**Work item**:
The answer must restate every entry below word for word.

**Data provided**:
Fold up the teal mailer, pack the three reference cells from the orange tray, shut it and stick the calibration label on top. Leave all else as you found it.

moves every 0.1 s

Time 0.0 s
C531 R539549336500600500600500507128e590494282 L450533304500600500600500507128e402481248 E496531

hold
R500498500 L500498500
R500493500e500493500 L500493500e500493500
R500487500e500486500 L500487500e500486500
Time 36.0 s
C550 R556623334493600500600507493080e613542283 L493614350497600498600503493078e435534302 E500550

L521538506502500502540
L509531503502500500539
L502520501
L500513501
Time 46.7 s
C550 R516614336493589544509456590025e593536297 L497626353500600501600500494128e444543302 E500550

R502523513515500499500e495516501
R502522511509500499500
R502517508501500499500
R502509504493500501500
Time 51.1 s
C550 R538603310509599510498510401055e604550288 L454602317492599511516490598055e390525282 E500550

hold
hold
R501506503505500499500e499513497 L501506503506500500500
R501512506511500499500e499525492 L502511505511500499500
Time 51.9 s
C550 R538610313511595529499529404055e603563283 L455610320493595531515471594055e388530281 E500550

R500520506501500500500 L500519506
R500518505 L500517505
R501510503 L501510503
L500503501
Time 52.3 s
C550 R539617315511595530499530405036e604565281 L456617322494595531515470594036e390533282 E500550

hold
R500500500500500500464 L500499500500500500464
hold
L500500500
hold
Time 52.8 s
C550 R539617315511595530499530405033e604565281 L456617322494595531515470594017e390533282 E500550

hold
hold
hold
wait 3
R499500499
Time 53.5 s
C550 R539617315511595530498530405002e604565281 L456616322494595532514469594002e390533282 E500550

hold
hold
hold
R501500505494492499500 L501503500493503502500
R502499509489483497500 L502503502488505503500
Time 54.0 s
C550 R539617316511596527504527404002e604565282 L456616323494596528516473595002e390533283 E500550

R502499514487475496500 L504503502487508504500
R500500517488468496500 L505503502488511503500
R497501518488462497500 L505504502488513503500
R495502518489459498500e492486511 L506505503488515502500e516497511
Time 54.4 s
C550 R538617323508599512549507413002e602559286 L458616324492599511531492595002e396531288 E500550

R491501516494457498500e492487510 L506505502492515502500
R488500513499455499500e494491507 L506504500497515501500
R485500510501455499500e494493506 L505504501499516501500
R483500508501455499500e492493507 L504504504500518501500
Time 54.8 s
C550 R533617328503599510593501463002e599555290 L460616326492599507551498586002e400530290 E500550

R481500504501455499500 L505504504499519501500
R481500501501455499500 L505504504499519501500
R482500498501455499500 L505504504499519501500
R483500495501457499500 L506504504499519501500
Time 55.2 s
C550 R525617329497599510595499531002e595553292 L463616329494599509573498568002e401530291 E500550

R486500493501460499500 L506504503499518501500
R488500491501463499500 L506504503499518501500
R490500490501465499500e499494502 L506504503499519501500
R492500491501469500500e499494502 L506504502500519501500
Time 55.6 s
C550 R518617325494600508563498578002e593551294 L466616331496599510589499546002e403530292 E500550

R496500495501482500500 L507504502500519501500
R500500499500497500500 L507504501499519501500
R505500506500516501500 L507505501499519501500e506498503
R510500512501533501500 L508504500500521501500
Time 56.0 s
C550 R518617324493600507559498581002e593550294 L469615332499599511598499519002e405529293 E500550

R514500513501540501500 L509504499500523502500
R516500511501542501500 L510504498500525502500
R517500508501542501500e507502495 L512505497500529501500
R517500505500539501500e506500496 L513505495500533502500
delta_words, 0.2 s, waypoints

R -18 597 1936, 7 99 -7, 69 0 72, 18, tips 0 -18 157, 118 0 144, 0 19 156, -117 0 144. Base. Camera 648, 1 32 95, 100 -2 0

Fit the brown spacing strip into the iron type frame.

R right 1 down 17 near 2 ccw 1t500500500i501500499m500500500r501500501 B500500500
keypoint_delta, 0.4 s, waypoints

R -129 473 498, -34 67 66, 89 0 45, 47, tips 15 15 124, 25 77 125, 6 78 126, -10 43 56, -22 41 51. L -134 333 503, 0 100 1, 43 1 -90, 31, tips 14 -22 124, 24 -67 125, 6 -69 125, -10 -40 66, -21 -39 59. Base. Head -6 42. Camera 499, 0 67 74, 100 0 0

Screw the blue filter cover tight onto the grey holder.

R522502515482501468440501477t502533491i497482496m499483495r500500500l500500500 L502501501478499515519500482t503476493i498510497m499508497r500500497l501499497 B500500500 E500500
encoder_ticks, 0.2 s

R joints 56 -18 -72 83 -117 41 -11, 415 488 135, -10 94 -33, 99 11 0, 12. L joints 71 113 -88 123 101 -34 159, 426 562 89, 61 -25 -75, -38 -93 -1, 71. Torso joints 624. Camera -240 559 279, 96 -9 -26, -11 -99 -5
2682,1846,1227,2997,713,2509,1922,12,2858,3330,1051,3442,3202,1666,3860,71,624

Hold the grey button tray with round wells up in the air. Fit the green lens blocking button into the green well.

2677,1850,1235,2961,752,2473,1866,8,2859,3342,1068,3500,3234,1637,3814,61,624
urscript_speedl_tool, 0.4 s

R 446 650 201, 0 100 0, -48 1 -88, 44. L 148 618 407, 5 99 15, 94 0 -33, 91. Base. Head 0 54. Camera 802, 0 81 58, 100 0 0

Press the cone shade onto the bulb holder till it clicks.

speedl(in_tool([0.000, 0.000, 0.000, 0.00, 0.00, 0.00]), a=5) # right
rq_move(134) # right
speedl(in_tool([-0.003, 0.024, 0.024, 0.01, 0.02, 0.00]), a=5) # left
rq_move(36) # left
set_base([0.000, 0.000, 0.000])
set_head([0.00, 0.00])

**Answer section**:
Fold up the teal mailer, pack the three reference cells from the orange tray, shut it and stick the calibration label on top. Leave all else as you found it.

moves every 0.1 s

Time 0.0 s
C531 R539549336500600500600500507128e590494282 L450533304500600500600500507128e402481248 E496531

hold
R500498500 L500498500
R500493500e500493500 L500493500e500493500
R500487500e500486500 L500487500e500486500
Time 36.0 s
C550 R556623334493600500600507493080e613542283 L493614350497600498600503493078e435534302 E500550

L521538506502500502540
L509531503502500500539
L502520501
L500513501
Time 46.7 s
C550 R516614336493589544509456590025e593536297 L497626353500600501600500494128e444543302 E500550

R502523513515500499500e495516501
R502522511509500499500
R502517508501500499500
R502509504493500501500
Time 51.1 s
C550 R538603310509599510498510401055e604550288 L454602317492599511516490598055e390525282 E500550

hold
hold
R501506503505500499500e499513497 L501506503506500500500
R501512506511500499500e499525492 L502511505511500499500
Time 51.9 s
C550 R538610313511595529499529404055e603563283 L455610320493595531515471594055e388530281 E500550

R500520506501500500500 L500519506
R500518505 L500517505
R501510503 L501510503
L500503501
Time 52.3 s
C550 R539617315511595530499530405036e604565281 L456617322494595531515470594036e390533282 E500550

hold
R500500500500500500464 L500499500500500500464
hold
L500500500
hold
Time 52.8 s
C550 R539617315511595530499530405033e604565281 L456617322494595531515470594017e390533282 E500550

hold
hold
hold
wait 3
R499500499
Time 53.5 s
C550 R539617315511595530498530405002e604565281 L456616322494595532514469594002e390533282 E500550

hold
hold
hold
R501500505494492499500 L501503500493503502500
R502499509489483497500 L502503502488505503500
Time 54.0 s
C550 R539617316511596527504527404002e604565282 L456616323494596528516473595002e390533283 E500550

R502499514487475496500 L504503502487508504500
R500500517488468496500 L505503502488511503500
R497501518488462497500 L505504502488513503500
R495502518489459498500e492486511 L506505503488515502500e516497511
Time 54.4 s
C550 R538617323508599512549507413002e602559286 L458616324492599511531492595002e396531288 E500550

R491501516494457498500e492487510 L506505502492515502500
R488500513499455499500e494491507 L506504500497515501500
R485500510501455499500e494493506 L505504501499516501500
R483500508501455499500e492493507 L504504504500518501500
Time 54.8 s
C550 R533617328503599510593501463002e599555290 L460616326492599507551498586002e400530290 E500550

R481500504501455499500 L505504504499519501500
R481500501501455499500 L505504504499519501500
R482500498501455499500 L505504504499519501500
R483500495501457499500 L506504504499519501500
Time 55.2 s
C550 R525617329497599510595499531002e595553292 L463616329494599509573498568002e401530291 E500550

R486500493501460499500 L506504503499518501500
R488500491501463499500 L506504503499518501500
R490500490501465499500e499494502 L506504503499519501500
R492500491501469500500e499494502 L506504502500519501500
Time 55.6 s
C550 R518617325494600508563498578002e593551294 L466616331496599510589499546002e403530292 E500550

R496500495501482500500 L507504502500519501500
R500500499500497500500 L507504501499519501500
R505500506500516501500 L507505501499519501500e506498503
R510500512501533501500 L508504500500521501500
Time 56.0 s
C550 R518617324493600507559498581002e593550294 L469615332499599511598499519002e405529293 E500550

R514500513501540501500 L509504499500523502500
R516500511501542501500 L510504498500525502500
R517500508501542501500e507502495 L512505497500529501500
R517500505500539501500e506500496 L513505495500533502500
delta_words, 0.2 s, waypoints

R -18 597 1936, 7 99 -7, 69 0 72, 18, tips 0 -18 157, 118 0 144, 0 19 156, -117 0 144. Base. Camera 648, 1 32 95, 100 -2 0

Fit the brown spacing strip into the iron type frame.

R right 1 down 17 near 2 ccw 1t500500500i501500499m500500500r501500501 B500500500
keypoint_delta, 0.4 s, waypoints

R -129 473 498, -34 67 66, 89 0 45, 47, tips 15 15 124, 25 77 125, 6 78 126, -10 43 56, -22 41 51. L -134 333 503, 0 100 1, 43 1 -90, 31, tips 14 -22 124, 24 -67 125, 6 -69 125, -10 -40 66, -21 -39 59. Base. Head -6 42. Camera 499, 0 67 74, 100 0 0

Screw the blue filter cover tight onto the grey holder.

R522502515482501468440501477t502533491i497482496m499483495r500500500l500500500 L502501501478499515519500482t503476493i498510497m499508497r500500497l501499497 B500500500 E500500
encoder_ticks, 0.2 s

R joints 56 -18 -72 83 -117 41 -11, 415 488 135, -10 94 -33, 99 11 0, 12. L joints 71 113 -88 123 101 -34 159, 426 562 89, 61 -25 -75, -38 -93 -1, 71. Torso joints 624. Camera -240 559 279, 96 -9 -26, -11 -99 -5
2682,1846,1227,2997,713,2509,1922,12,2858,3330,1051,3442,3202,1666,3860,71,624

Hold the grey button tray with round wells up in the air. Fit the green lens blocking button into the green well.

2677,1850,1235,2961,752,2473,1866,8,2859,3342,1068,3500,3234,1637,3814,61,624
urscript_speedl_tool, 0.4 s

R 446 650 201, 0 100 0, -48 1 -88, 44. L 148 618 407, 5 99 15, 94 0 -33, 91. Base. Head 0 54. Camera 802, 0 81 58, 100 0 0

Press the cone shade onto the bulb holder till it clicks.

speedl(in_tool([0.000, 0.000, 0.000, 0.00, 0.00, 0.00]), a=5) # right
rq_move(134) # right
speedl(in_tool([-0.003, 0.024, 0.024, 0.01, 0.02, 0.00]), a=5) # left
rq_move(36) # left
set_base([0.000, 0.000, 0.000])
set_head([0.00, 0.00])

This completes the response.